Could Jesus Microwave a burrito so hot that he himself could not eat it.
They wouldn't be supporting two operating system, it's the same operating system!
64-bit PPC architecture can run 32-bit PPC code just fine as-is. Which is part of the reason that there are claims of stock MacOS X 10.2.6 being run on these PPC970 machines.
-psy
The cache certainly helps a lot for stuff that can fit in the cache, but for "streaming" tasks, where data is read, processed, and output without being reused, you rapidly hit against memory bandwidth. Well optmized video code definitely runs out of cache quickly.
My video compression blog
" well, I've read some moderately convincing arguments that - because of the low latency, 4GB/sec L3 cache that the current top end G4s sport - memory bandwidth is not the bottleneck that we'd all like to believe. It seems that the REAL bottleneck is simply the low clock speed and lack of integer and FP execution resources that the 7455 has available."
The only problem with that argument is that the bus tops out whenever you're churning on a large dataset.. like video editing...
There's no doubt that the L3 helps, but actual memory bandwidth would help a whole lot more.

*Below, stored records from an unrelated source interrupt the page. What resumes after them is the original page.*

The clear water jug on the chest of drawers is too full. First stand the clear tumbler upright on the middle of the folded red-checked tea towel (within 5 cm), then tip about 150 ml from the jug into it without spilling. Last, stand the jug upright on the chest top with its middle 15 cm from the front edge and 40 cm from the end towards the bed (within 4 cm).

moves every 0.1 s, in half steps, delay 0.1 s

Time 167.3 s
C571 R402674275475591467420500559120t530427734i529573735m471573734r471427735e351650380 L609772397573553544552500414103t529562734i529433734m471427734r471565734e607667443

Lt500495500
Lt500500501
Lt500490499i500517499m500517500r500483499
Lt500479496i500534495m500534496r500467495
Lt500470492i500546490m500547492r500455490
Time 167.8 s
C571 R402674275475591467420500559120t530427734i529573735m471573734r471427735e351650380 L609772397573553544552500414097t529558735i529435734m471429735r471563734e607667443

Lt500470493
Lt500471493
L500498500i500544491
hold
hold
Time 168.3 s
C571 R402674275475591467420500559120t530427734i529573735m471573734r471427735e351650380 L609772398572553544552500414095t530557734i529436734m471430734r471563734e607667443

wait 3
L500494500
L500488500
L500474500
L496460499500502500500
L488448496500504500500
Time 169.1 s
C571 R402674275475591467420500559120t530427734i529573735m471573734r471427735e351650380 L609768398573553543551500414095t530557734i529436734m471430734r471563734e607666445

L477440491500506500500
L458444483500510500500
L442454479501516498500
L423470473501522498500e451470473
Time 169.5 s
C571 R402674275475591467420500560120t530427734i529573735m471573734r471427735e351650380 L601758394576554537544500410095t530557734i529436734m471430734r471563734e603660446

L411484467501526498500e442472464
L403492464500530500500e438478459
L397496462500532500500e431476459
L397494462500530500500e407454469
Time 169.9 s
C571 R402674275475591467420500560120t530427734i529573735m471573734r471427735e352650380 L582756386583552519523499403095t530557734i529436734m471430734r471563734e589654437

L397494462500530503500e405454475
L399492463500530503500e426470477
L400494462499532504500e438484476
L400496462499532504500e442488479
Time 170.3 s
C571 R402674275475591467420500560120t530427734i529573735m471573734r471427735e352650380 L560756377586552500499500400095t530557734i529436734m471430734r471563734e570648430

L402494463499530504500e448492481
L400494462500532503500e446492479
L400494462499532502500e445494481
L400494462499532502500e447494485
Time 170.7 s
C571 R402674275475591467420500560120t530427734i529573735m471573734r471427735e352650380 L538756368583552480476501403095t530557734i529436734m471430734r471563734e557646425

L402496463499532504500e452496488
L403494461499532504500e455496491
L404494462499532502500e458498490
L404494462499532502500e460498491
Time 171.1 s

You've got that backwards. Macs use the carriage return, decimal 13 (0x0D) as their line break character. Unix uses the line feed, decimal 10 (0x0A). DOS (and therefore Windows) uses the asinine CR-LF combination, which is also the standard marker for line and command endings in most text-based internet protocols, such as SMTP.
For those youngsters not in the know, these "control" characters really did control things. On a paper teletype machine, a carriage return would move the print head back to the left side of the carriage. A line feed would advance the roller one line. The combination of the two would prepare the teletype for printing another line, so in a way Windows does it right.
In reality, using two characters to mark an end of line is a major pain in the ass. I wish everyone would standardize on using just an LF.
Nerd: Derogatory term typically directed at anybody with a lower Slashdot ID than you.